One-dimensional linear regression and multiple linear regression can be divided based on the number of variables.
In a regression model, mona1 regression is the simplest and most robust, but it often lacks the ability to describe the behavior of complex systems. Therefore, multivariate regression-based prediction technology is more common. Traditional multivariate regression models are generally linear. Due to the possibility of insignificant variables and the correlation between their respective variables, the regular equations of regression may become seriously diseased, it affects the stability of regression equations. Therefore, a basic problem facing multiple linear regression is to find the "Optimal" regression equation.

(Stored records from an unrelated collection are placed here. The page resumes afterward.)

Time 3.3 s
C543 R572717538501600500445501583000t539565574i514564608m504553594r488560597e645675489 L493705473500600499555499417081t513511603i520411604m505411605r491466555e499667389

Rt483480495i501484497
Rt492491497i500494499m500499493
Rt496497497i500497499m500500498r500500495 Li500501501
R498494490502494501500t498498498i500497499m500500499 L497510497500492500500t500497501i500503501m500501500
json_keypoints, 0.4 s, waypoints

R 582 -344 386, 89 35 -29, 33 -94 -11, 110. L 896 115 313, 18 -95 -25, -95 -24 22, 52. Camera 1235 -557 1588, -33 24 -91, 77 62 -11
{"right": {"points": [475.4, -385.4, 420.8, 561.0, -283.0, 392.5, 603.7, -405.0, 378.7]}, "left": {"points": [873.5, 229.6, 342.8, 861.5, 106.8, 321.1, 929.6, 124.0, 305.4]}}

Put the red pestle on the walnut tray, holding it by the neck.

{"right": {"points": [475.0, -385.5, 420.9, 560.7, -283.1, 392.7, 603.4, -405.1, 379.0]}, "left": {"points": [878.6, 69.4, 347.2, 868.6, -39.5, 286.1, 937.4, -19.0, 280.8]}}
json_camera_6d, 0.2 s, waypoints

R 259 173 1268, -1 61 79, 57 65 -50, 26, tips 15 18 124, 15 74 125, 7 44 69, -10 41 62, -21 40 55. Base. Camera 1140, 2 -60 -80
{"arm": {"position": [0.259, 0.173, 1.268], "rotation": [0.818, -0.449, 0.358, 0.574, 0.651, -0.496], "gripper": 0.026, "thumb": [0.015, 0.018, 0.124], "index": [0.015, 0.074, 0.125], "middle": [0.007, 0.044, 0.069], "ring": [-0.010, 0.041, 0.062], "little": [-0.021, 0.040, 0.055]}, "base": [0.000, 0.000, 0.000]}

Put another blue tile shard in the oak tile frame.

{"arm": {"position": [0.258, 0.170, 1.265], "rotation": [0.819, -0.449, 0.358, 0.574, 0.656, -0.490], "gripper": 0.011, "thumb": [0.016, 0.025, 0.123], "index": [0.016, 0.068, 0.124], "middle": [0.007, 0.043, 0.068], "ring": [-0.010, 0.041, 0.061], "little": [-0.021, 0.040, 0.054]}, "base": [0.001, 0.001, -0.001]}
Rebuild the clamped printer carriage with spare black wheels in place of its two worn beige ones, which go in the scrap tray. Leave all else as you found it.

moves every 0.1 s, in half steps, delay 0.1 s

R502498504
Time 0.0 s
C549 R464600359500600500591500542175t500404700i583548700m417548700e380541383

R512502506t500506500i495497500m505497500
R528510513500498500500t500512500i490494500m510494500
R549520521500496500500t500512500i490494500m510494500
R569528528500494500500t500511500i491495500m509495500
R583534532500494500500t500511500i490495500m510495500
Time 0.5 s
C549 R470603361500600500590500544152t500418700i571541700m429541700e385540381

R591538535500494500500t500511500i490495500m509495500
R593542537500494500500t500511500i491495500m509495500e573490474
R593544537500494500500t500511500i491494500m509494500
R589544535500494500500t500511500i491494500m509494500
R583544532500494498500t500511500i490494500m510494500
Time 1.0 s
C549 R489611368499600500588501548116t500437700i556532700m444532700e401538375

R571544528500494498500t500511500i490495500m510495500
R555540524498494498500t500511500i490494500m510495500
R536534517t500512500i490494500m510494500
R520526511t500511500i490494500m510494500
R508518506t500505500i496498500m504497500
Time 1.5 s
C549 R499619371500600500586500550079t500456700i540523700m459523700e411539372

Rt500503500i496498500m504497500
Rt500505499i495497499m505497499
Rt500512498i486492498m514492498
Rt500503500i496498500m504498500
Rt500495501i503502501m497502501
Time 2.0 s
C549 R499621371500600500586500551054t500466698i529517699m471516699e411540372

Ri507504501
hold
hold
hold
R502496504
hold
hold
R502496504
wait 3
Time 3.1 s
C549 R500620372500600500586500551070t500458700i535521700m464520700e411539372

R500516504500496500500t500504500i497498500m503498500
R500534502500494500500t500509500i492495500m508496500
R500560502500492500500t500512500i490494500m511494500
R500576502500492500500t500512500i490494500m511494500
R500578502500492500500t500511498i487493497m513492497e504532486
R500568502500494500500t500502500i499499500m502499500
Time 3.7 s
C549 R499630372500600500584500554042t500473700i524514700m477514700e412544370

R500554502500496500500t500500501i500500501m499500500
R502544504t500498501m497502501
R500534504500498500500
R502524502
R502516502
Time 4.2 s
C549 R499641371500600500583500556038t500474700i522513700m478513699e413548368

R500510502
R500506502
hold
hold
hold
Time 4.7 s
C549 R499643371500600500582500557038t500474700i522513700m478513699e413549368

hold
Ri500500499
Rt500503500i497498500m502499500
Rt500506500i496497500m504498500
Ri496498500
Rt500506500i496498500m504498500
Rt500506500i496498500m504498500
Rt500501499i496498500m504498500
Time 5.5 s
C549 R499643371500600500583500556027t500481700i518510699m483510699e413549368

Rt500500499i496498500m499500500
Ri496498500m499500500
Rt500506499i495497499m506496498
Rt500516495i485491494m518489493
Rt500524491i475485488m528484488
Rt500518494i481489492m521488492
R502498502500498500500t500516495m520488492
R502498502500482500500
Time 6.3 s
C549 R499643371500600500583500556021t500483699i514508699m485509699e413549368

1-dimensional linear regression
In regression analysis, only one independent variable and one dependent variable are included, and the relationship between the two can be expressed in a straight line, which is called a one-dimensional linear regression analysis. The expression is as follows:
Y = a + b*X + e
A Indicates the intercept, B indicates the slope of the straight line, and e indicates the error item. This equation can predict the value of the target variable (Y) based on the given prediction variable (X.
When a = 1, B = 2, e = 0.1, the curve is as follows (Y = 1 + 2 * X + 0.1 ):
Common application scenarios:
Simply predict commodity prices, cost assessment, etc.
Use sklearn to solve the problem of unary linear regression
Sample Code:
#! /usr/bin/env python# -*- coding:utf-8 -*-# version : Python 2.7.5import numpy as npimport matplotlib.pyplot as pltfrom sklearn.linear_model import LinearRegressionrng = np.random.RandomState(1)X = 10 * rng.rand(30)Y = 1 + 2 * X + rng.randn(30)#print X#print Ymodel = LinearRegression(fit_intercept=True)model.fit(X[:, np.newaxis], Y)xfit = np.linspace(0, 20, 100)yfit = model.predict(xfit[:, np.newaxis])plt.scatter(X, Y)plt.plot(xfit, yfit)plt.show()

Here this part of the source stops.